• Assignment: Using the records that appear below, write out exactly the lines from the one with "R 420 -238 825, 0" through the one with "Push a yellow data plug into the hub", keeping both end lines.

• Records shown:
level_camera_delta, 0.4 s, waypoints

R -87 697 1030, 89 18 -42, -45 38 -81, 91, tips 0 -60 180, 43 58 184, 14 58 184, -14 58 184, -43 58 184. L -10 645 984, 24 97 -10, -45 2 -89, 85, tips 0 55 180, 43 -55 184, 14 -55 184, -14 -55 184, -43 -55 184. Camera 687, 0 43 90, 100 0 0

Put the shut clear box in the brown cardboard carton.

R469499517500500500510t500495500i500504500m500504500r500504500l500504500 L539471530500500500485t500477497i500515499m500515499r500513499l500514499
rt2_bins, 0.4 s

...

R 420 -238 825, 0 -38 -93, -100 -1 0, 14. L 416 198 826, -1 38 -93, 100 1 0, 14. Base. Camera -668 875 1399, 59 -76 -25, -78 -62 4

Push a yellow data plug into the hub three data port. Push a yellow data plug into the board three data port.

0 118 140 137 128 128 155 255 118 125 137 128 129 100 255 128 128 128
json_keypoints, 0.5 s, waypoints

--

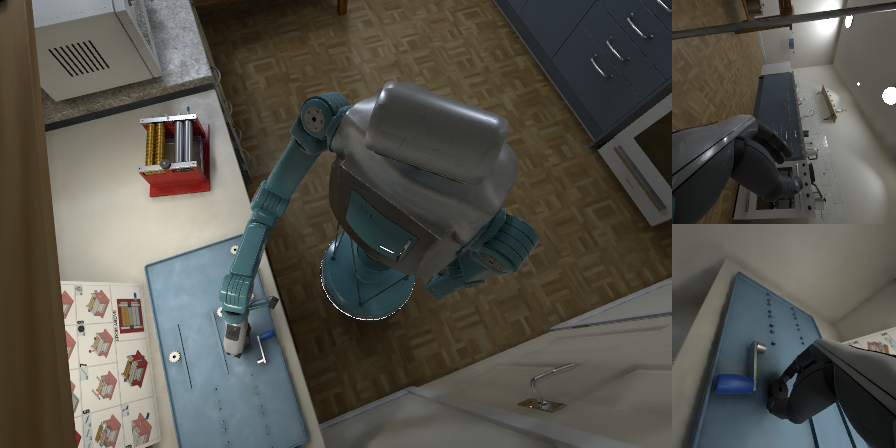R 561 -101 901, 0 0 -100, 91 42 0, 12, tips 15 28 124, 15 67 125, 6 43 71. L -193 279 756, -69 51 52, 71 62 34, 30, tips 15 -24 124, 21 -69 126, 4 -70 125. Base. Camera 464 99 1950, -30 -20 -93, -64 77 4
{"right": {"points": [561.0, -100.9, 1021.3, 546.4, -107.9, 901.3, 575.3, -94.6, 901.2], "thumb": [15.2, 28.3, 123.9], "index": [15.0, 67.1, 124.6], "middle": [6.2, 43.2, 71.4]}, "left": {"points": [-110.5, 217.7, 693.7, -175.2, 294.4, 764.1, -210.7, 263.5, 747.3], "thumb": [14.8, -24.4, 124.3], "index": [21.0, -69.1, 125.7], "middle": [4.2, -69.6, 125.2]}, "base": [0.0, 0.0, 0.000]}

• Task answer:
R 420 -238 825, 0 -38 -93, -100 -1 0, 14. L 416 198 826, -1 38 -93, 100 1 0, 14. Base. Camera -668 875 1399, 59 -76 -25, -78 -62 4

Push a yellow data plug into the hub three data port. Push a yellow data plug into the board three data port.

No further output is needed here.